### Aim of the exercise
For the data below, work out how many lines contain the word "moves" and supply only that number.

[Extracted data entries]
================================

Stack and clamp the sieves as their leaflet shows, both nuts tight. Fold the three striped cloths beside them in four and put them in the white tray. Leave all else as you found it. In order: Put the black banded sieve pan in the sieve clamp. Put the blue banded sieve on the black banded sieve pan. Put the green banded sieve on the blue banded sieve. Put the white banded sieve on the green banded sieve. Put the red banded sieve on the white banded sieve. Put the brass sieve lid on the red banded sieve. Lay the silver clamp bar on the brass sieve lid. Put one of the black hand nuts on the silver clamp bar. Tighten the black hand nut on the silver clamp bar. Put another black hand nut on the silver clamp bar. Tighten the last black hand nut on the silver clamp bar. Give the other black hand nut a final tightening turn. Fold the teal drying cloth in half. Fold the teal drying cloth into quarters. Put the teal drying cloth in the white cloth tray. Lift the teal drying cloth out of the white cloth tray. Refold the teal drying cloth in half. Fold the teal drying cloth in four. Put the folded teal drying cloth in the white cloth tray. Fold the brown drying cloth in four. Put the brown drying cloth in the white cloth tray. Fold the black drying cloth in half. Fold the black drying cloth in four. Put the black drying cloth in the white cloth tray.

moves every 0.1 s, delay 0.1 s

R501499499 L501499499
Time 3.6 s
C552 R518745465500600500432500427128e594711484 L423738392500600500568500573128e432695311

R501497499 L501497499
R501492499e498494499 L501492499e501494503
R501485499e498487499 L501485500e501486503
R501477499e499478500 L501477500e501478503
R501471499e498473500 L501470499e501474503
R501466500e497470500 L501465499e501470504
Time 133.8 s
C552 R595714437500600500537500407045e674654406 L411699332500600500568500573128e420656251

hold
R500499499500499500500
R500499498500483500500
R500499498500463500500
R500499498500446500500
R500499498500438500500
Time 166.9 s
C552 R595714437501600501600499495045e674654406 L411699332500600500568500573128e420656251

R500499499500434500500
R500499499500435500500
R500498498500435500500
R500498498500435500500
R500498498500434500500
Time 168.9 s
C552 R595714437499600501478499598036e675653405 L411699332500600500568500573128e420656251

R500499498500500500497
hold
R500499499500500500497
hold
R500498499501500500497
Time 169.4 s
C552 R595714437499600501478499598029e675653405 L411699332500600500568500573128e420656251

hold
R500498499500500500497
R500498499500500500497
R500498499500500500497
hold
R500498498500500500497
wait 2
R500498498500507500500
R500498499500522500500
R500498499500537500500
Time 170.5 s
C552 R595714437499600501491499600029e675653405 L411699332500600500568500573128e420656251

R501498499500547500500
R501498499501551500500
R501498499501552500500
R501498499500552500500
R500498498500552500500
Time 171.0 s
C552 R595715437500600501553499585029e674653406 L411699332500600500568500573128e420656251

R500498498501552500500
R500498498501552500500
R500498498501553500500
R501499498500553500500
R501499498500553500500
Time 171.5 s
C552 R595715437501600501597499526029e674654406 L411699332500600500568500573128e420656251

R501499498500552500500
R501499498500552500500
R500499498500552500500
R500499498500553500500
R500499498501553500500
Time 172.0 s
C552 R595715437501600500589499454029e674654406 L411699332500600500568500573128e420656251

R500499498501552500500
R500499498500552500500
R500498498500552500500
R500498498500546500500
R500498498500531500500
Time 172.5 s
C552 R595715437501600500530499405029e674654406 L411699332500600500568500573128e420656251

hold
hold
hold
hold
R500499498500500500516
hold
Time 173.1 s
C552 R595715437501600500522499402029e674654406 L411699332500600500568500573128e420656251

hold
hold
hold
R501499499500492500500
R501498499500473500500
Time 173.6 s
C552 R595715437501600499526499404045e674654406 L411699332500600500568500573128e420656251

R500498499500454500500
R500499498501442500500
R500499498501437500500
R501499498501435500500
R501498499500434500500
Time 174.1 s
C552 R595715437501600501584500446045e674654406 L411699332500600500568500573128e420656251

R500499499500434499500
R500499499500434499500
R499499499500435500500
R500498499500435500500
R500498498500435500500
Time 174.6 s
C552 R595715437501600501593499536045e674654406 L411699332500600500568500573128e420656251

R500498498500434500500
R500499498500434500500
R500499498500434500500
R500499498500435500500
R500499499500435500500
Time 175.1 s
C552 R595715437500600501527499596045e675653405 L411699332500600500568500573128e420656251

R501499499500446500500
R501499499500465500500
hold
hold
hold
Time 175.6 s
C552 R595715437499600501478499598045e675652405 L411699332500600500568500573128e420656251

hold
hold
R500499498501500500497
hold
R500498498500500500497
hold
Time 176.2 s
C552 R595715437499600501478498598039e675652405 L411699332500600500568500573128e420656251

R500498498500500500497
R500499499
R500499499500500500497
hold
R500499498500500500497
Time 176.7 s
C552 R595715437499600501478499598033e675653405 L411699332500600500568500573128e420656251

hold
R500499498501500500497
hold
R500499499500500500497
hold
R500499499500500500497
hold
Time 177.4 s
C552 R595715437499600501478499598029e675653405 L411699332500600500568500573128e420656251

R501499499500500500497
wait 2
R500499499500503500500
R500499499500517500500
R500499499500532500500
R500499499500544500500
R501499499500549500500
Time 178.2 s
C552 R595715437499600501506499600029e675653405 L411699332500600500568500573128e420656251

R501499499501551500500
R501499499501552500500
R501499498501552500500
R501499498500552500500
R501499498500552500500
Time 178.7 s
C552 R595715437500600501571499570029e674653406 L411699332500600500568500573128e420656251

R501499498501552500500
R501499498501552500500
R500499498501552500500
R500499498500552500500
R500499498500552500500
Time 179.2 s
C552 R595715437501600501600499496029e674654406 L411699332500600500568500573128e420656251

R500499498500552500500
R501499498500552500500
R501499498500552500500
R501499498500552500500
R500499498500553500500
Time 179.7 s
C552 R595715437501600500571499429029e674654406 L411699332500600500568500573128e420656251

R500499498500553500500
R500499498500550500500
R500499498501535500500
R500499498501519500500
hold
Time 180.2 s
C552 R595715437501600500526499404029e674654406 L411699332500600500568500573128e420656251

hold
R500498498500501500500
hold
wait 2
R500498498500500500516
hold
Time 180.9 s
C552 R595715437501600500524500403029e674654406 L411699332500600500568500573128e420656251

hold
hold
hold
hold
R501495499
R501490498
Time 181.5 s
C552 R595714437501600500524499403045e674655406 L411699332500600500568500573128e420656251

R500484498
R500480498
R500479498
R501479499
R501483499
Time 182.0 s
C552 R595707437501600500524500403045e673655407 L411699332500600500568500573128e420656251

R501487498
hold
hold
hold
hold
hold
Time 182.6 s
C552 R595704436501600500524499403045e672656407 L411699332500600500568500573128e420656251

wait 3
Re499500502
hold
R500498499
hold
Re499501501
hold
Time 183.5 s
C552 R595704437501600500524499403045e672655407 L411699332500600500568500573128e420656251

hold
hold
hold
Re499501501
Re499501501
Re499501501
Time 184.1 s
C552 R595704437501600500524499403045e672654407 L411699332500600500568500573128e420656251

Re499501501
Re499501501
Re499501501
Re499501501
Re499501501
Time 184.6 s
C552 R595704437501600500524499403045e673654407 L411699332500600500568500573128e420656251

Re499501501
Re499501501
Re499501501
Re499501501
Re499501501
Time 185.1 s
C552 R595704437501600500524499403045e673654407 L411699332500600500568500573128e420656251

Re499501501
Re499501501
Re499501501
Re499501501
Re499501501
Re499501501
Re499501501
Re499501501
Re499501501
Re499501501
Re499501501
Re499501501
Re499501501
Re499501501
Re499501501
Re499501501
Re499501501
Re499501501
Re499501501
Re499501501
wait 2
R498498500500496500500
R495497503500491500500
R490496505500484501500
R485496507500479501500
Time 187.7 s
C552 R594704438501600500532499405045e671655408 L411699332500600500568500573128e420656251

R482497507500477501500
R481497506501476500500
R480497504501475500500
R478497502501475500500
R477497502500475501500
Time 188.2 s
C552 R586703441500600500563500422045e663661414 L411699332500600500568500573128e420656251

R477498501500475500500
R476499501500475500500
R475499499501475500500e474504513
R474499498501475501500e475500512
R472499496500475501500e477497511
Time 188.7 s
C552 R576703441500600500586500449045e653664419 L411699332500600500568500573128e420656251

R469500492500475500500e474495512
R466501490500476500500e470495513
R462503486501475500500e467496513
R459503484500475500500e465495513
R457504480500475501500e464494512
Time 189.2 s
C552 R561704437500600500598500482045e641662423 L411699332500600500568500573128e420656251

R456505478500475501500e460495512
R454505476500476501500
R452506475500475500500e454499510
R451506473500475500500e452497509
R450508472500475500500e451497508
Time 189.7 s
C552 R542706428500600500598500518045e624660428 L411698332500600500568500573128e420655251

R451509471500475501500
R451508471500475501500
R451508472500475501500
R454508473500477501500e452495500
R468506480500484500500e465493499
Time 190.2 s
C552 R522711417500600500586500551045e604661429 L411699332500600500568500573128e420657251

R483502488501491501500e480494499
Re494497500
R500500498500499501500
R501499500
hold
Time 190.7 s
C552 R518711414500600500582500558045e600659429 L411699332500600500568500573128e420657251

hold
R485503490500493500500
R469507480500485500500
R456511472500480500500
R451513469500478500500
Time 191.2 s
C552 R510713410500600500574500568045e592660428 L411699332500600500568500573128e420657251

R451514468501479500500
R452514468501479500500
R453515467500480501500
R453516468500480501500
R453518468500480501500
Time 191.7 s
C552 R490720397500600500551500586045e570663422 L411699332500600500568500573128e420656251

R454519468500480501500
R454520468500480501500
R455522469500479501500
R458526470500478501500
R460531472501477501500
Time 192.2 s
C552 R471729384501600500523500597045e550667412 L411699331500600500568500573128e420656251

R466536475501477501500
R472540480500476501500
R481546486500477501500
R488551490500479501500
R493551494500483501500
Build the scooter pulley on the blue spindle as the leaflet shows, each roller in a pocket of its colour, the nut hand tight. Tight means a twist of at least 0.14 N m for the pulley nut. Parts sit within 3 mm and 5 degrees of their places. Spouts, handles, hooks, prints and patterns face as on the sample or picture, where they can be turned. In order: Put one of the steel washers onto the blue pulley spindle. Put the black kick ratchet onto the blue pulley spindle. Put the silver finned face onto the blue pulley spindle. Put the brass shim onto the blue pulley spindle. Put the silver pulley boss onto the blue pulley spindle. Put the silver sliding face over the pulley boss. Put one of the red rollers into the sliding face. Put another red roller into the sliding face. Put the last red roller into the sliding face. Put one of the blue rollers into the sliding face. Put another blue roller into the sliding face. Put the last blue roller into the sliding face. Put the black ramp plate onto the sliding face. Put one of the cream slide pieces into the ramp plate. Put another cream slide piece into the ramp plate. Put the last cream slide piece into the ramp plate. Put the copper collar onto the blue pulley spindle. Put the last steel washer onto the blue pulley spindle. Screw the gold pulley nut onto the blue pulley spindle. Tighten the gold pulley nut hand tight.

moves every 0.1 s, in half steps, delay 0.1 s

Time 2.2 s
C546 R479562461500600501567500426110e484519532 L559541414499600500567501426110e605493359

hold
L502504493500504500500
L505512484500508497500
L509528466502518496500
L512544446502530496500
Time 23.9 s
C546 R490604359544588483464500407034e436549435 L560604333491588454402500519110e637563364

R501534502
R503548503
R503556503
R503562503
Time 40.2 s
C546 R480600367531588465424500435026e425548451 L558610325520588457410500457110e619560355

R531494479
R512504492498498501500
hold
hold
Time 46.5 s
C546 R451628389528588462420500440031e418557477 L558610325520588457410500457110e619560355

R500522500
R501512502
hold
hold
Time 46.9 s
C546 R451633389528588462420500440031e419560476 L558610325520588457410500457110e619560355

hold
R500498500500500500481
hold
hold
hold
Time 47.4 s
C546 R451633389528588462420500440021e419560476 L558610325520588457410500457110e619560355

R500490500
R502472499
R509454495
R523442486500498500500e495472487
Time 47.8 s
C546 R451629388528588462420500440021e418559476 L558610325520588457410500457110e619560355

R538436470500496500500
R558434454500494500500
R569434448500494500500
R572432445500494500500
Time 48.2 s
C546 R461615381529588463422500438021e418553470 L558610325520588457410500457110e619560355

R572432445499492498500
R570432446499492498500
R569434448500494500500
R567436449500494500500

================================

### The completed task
2